Well, honestly, a lot of things worry me. Stupid things and little things and big things and almost impossible things. But Rowan Williams names precisely what worries me about what I do as a theologian: “[the desert fathers and mothers] seem very well aware that one of the great temptations of religious living is to intrude between God and other people. We love to think that we know more of God than other people…” (Silence and Honey Cakes).

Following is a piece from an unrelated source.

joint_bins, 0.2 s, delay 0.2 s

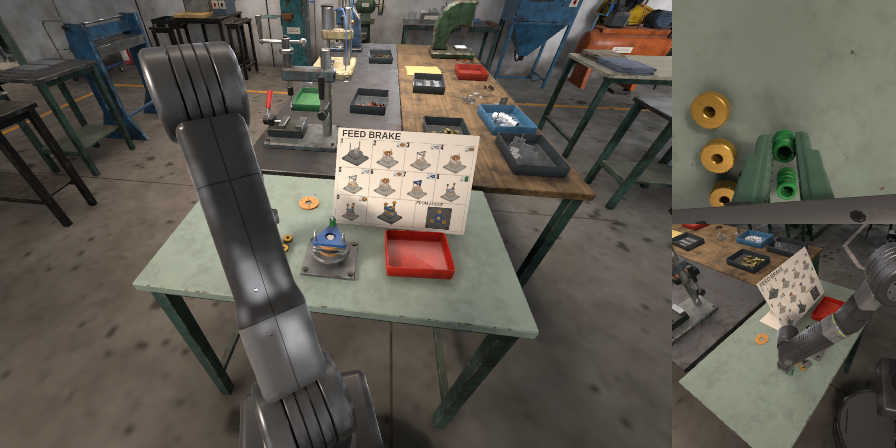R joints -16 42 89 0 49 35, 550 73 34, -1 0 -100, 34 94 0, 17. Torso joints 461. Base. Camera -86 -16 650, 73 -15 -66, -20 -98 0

That worries me. It probably worries me more because I am not the smartest theologian I know. Not nearly. (Since you asked, I would certainly rank Rowan Williams as one of the two or three smartest theologians I know.) I spent an awfully long time trying to write a Very Clever conclusion to my book, Rethinking Christian Identity, and eventually realized that in trying to write a sexy and theoretical finale, I was trying to be someone I am not. Yes, I read the necessary books by de Certeau. But in the end I didn't write about that stuff. I wrote about discipleship, because that's what seemed to me to be the heart of Christian identity. It's about following Jesus. This is not a Clever and Original idea. It's a commonplace in Christian theology from the gospels onward.
 
So where does that leave me, as a teacher of theology? Well, the book was published, and the only review I have seen so far didn't write it off as just repeating stuff everyone already knows. I'm grateful for that, and for the reviewer's practical response to the book, which was to read Gregory of Nyssa. But I am never going to be a person who trades in cleverness. I know how much I don't know, and I would far rather start with cards on the table. I know what I do know, and I have confidence that I can teach the subject. I also know that I am not going to win arguments with John Milbank about Plato or political theory. (By the way, he's in that small group with Rowan Williams.)
 
I would, however, be perfectly happy talking with John, even arguing, about Jesus. Not about Christology, certainly, but about Jesus. And that's what worries me. Because not trading in cleverness all these years, first as a graduate student, and then as a teacher, has meant that I put a great deal of emphasis on faithfulness to the gospel and on spiritual discipline; I say that it is more important to be faithful than clever, if you are a theologian. It isn't knowing about God that makes good theology; it's knowing God. (It is both, of course, and you can't just have one or the other, as Andrew Louth suggested a great many years ago in an essay about theology and spirituality. And he's another theologian I would place on the top of the smart list.)
 
But do I thereby imply that I know God better than my students or my colleagues? Good heavens, no. Teaching theology to people who are training for ministry is an awesome privilege and a serious charge. What qualifies me to stand in front is formal and academic knowledge; it's having practiced talking about the God we all know in particular ways, ways that are faithful to the Bible and the Church's memory of Jesus preserved through the ages in its sacred doctrine. I certainly can make no claim to “know more of God” than my students. Faithfulness is a shared enterprise, and spiritual discipline is for the Church and not solely (or even primarily) for individuals.
 
A lot of the things that worry me are petty, even ridiculous. But not this one. I take Rowan Williams' words to heart. This should worry me. I don't have any formula for getting it right, for teaching sound doctrine intelligently to intelligent people, and simultaneously bearing in mind that it's not all about intelligence; or for bearing in mind that in the classroom faith does actively seek understanding, that the exercise of the intellect is a part of faithful discipleship. It is enough that I worry about it, I think, so long as the 'worry' always becomes 'pray.' This work I do is like the rest of my life before God: possible only by his grace.